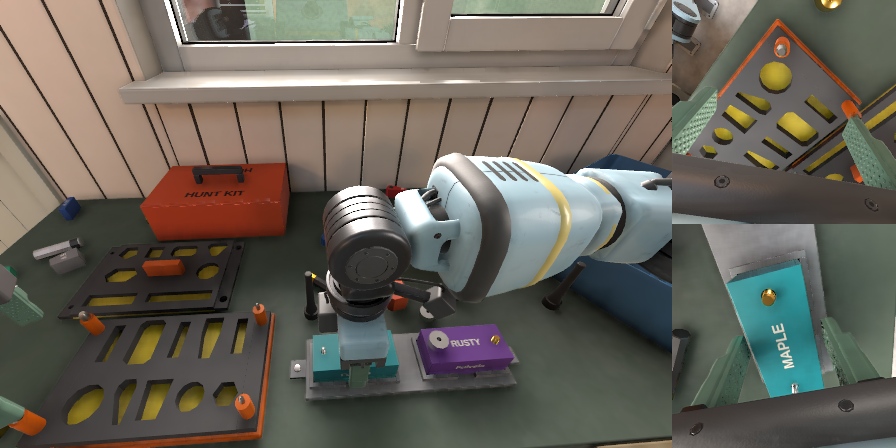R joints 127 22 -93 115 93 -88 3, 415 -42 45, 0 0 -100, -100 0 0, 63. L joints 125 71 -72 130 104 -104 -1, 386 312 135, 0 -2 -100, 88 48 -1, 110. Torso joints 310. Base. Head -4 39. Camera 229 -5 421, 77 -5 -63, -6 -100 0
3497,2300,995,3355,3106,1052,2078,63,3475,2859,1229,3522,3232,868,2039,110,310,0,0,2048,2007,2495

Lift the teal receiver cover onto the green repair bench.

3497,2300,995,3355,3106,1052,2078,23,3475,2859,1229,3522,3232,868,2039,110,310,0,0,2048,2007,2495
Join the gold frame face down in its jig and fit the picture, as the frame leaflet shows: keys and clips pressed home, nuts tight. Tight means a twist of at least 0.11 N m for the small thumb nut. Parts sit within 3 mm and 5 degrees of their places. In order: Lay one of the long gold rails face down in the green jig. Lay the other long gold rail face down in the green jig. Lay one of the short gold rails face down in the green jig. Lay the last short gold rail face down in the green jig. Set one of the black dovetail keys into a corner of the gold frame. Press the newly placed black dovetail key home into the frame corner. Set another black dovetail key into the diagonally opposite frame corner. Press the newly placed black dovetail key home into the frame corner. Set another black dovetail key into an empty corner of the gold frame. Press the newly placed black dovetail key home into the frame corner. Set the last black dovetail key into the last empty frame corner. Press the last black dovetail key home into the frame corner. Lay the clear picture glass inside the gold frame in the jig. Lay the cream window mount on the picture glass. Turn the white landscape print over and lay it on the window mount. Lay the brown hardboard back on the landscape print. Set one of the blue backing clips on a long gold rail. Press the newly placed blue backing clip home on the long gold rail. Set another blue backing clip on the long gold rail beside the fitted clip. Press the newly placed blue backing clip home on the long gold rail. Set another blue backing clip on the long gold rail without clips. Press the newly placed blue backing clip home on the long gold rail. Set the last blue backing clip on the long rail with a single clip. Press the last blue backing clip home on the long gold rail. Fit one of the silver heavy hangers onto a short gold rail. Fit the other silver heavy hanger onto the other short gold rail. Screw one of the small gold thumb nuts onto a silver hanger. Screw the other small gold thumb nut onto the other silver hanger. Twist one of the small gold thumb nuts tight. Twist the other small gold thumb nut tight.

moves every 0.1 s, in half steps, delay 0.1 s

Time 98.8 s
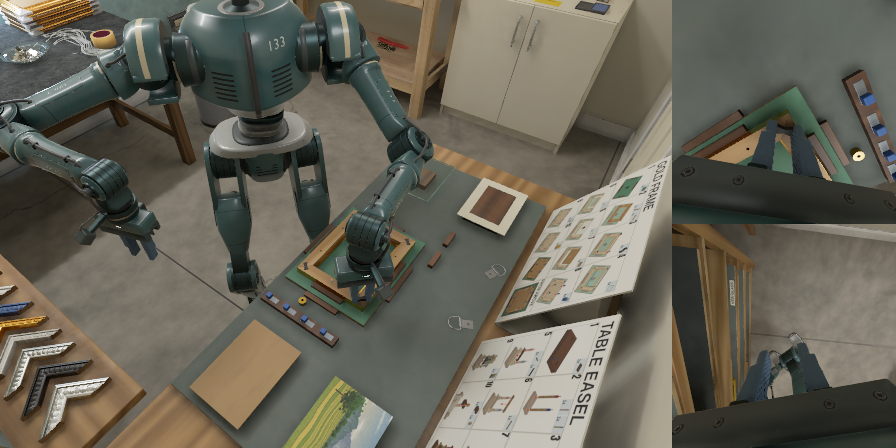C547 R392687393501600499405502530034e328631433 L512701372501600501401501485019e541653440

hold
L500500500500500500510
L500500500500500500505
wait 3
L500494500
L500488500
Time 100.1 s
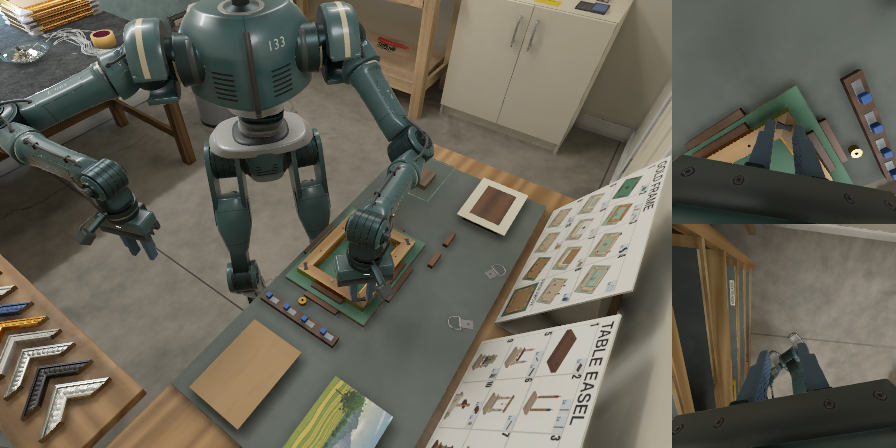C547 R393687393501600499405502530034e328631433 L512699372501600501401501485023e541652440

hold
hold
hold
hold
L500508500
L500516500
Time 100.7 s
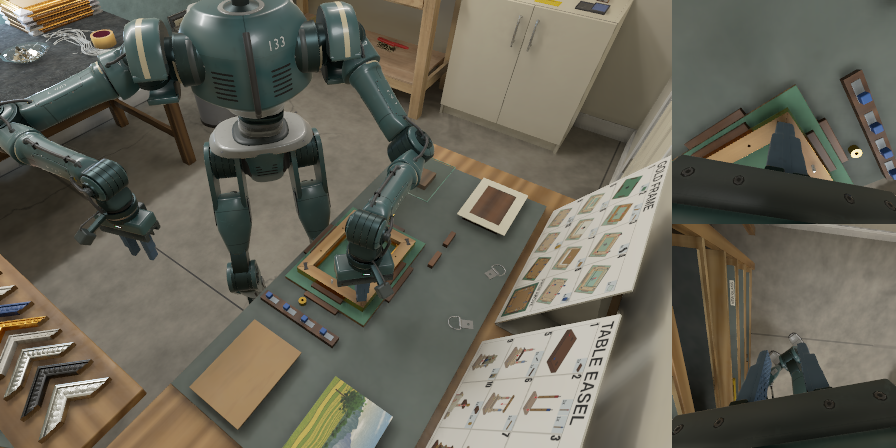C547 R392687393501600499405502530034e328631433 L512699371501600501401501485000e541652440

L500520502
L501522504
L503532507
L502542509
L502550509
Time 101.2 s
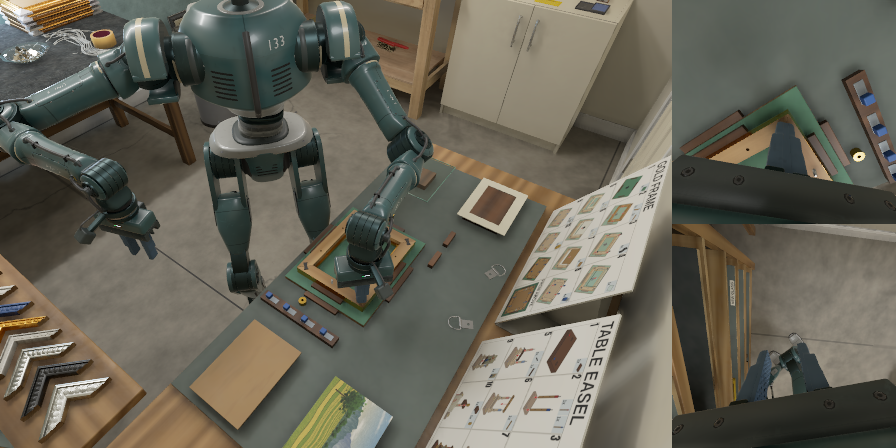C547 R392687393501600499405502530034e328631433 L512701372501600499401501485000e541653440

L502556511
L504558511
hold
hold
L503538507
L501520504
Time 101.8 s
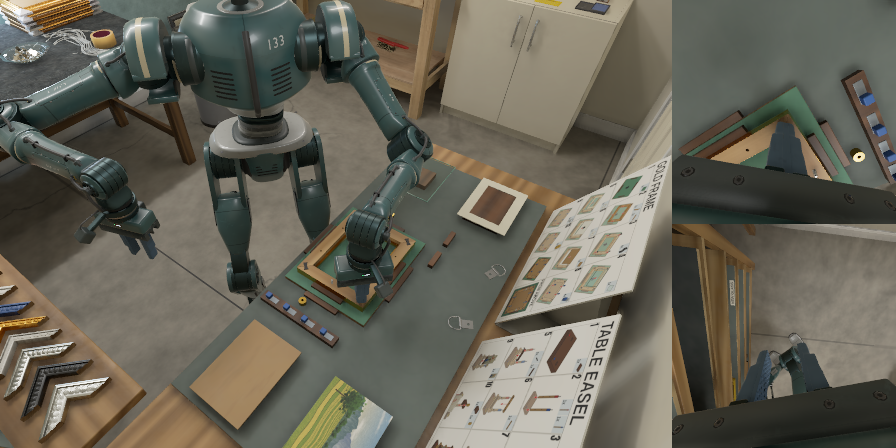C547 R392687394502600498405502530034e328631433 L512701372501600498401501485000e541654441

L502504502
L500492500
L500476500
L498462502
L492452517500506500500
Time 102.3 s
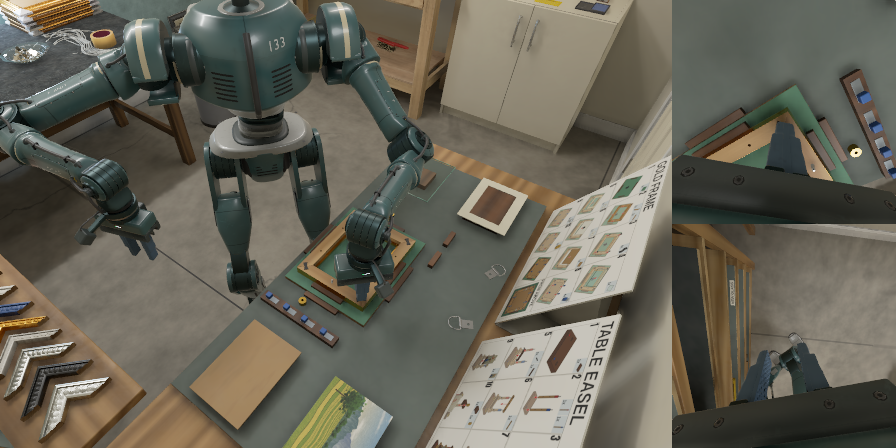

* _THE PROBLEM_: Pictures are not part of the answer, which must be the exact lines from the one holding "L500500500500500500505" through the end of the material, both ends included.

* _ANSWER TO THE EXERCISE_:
L500500500500500500505
wait 3
L500494500
L500488500
Time 100.1 s
C547 R393687393501600499405502530034e328631433 L512699372501600501401501485023e541652440

hold
hold
hold
hold
L500508500
L500516500
Time 100.7 s
C547 R392687393501600499405502530034e328631433 L512699371501600501401501485000e541652440

L500520502
L501522504
L503532507
L502542509
L502550509
Time 101.2 s
C547 R392687393501600499405502530034e328631433 L512701372501600499401501485000e541653440

L502556511
L504558511
hold
hold
L503538507
L501520504
Time 101.8 s
C547 R392687394502600498405502530034e328631433 L512701372501600498401501485000e541654441

L502504502
L500492500
L500476500
L498462502
L492452517500506500500
Time 102.3 s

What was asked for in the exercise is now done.